A thought crossed his mind, and he saw his favorite sandy beach with his friends sitting around a bonfire. Someone was playing a guitar as pretty girls danced around the fire. He tried to block the nostalgia out of his mind and broke that vision. The afternoon sun combined with negligible breeze had made him very thirsty. He got up and walked to the water cooler on the opposite side of the tent. A familiar feeling of dread surfaced in his heart—something he had experienced the day Jake was killed by a suicide bomber. Jake, his best buddy during the war in that hellish country, had often talked about liberating the people of Iraq. It was one of those misguided Iraqis with a belt of explosives and a twisted perception of freedom, who blew Jake and eleven others to pieces. After that day, he stopped believing that those people could wrap their heads around the concept of freedom and liberty. The idea of enlightening and educating the Iraqi people to see the endless possibilities of democracy faded away from his mind. He firmly believed that the sooner America captured the Iraqi nukes and got out of there, the better it was for everybody. He longed to go home and kiss his country’s soil and knew it would taste rich, sweet, and heavenly. He longed to see strangers smiling at him and him smiling back. He tried not to think about freedom or peace or love, but often failed miserably to do so.

He slowly made his way across the tent and quenched his thirst with a big, cold glass of water. The feeling of dread kept getting stronger by the minute, and he couldn’t find any reason behind it. He looked around and saw about two hundred soldiers enjoying lunch under the tent, and suddenly realized that his hand was on his handgun.

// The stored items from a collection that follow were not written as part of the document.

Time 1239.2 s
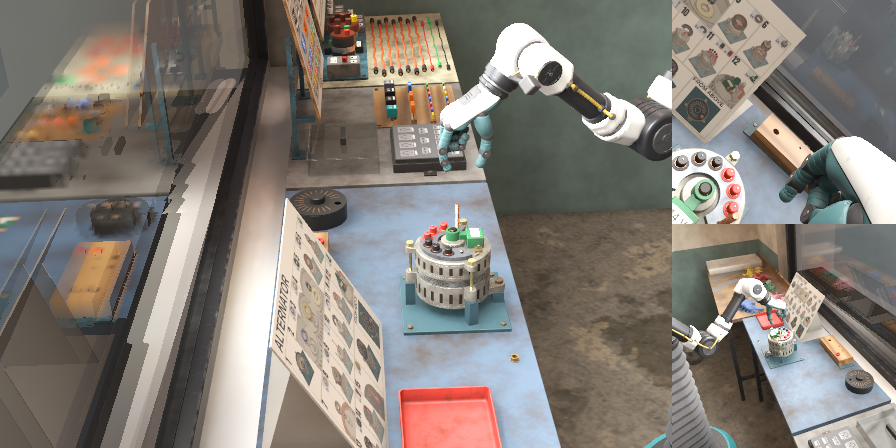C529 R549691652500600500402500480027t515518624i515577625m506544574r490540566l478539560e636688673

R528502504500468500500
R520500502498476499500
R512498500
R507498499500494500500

I’m going nuts, he thought. I’m not psychologically fit to serve in the war any longer. I should quit and go home and let someone fresh and enthusiastic take my place and save the world. I could go live in the country and be a farmer and write poetry about life, nature, freedom, love and death. I could write about death, and more death, and more death, and people would still love it. I should go see a doctor. A doctor might fix my head.

He took a deep breath and and slowly made his way to the kitchen, which was at about a distance of thirty yards from the tent. He circled the kitchen twice but wasn’t sure of what he was looking for. Suddenly, he felt a clarity to his thinking, as if the fog had been lifted. An Iraqi man dressed up as a soldier was walking towards the lunch tent. 

Is he an Iraqi? he thought. I don’t know.

With each step the Iraqi man took, an unsettling feeling of panic stirred in Kurt Penn. Before he knew it, he had drawn his handgun out and was taking aim. He fired. The bullet hit the Iraqi man in the head and the lifeless body hit the ground with a thud.

Kurt Penn was honored for preventing the most deadly suicide bombing attack of the war. If he had not shot that man, scores of soldiers would have died and hundreds wounded. A medal and a promotion later, Kurt Penn spent eighteen more months in Iraq.

He woke up from his dream with sweat all over his forehead. He got up and drank a glass of water. The feeling of dread was as strong as he had felt on that fateful day in Iraq.